OEMS must also provide more data access so that users can optimize their processes and prints. Data protocols among OEMs can vary considerably. She also noted that design allowables have an impact on the business case, so coupon data is critical to reduce costly testing. And when machines become obsolete, the material data should be transferable to new machines based on those design allowables.

The digital thread is another key focus at Boeing. According to Orme, digital thread technology allows the company to collect data from across the value stream (engineering data, post processing inspection, machine data, in-situ monitoring, oxygen content) and perform analytics. The analytics leverages AI and machine learning. 

“We use that to create models and feed that back into our value stream for optimization,” Orme said. “That allows us to get better, to optimize our value stream, and to really ensure quality.”

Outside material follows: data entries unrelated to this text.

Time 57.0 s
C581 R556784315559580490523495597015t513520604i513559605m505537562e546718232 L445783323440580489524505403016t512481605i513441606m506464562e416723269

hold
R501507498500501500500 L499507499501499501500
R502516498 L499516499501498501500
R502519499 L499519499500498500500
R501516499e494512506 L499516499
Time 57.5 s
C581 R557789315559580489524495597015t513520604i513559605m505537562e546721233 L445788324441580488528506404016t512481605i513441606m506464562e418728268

Data will be critical for expanding the use of additive manufacturing, Orme said. “We need  to have done the homework and we need that deep understanding of how to mitigate risk so that additive manufacturing becomes a standard, viable manufacturing option so we can create differentiated products, not just differentiated parts,” she said.

Companies also need to embrace additive as a new way of approaching part and product design. “To really embrace additive manufacturing, you have to let glo of the Plan B of traditional manufacturing solutions,” she said. “That is going to be limiting in terms of the value you get.”